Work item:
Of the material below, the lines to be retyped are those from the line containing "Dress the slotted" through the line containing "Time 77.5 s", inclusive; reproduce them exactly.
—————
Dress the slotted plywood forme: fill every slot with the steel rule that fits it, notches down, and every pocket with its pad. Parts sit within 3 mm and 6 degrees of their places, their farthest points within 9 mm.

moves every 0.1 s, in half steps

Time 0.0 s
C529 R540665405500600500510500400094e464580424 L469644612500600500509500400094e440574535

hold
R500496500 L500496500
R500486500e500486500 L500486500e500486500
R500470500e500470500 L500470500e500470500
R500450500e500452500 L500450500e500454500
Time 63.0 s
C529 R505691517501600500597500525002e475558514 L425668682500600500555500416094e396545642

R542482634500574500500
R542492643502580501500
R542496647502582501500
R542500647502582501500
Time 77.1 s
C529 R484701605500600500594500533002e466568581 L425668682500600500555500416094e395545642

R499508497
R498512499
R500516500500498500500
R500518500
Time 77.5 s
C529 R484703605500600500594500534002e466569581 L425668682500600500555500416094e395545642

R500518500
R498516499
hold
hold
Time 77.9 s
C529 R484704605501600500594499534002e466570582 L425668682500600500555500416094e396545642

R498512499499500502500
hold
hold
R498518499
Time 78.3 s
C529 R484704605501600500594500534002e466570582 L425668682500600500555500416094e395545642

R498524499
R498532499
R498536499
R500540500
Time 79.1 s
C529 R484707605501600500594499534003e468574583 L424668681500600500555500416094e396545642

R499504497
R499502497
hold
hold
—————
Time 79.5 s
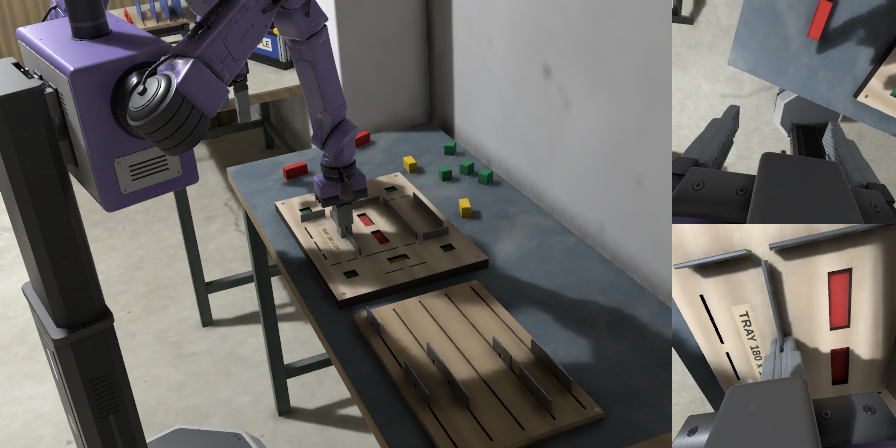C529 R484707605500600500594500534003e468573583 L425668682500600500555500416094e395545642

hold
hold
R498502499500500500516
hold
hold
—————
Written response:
Dress the slotted plywood forme: fill every slot with the steel rule that fits it, notches down, and every pocket with its pad. Parts sit within 3 mm and 6 degrees of their places, their farthest points within 9 mm.

moves every 0.1 s, in half steps

Time 0.0 s
C529 R540665405500600500510500400094e464580424 L469644612500600500509500400094e440574535

hold
R500496500 L500496500
R500486500e500486500 L500486500e500486500
R500470500e500470500 L500470500e500470500
R500450500e500452500 L500450500e500454500
Time 63.0 s
C529 R505691517501600500597500525002e475558514 L425668682500600500555500416094e396545642

R542482634500574500500
R542492643502580501500
R542496647502582501500
R542500647502582501500
Time 77.1 s
C529 R484701605500600500594500533002e466568581 L425668682500600500555500416094e395545642

R499508497
R498512499
R500516500500498500500
R500518500
Time 77.5 s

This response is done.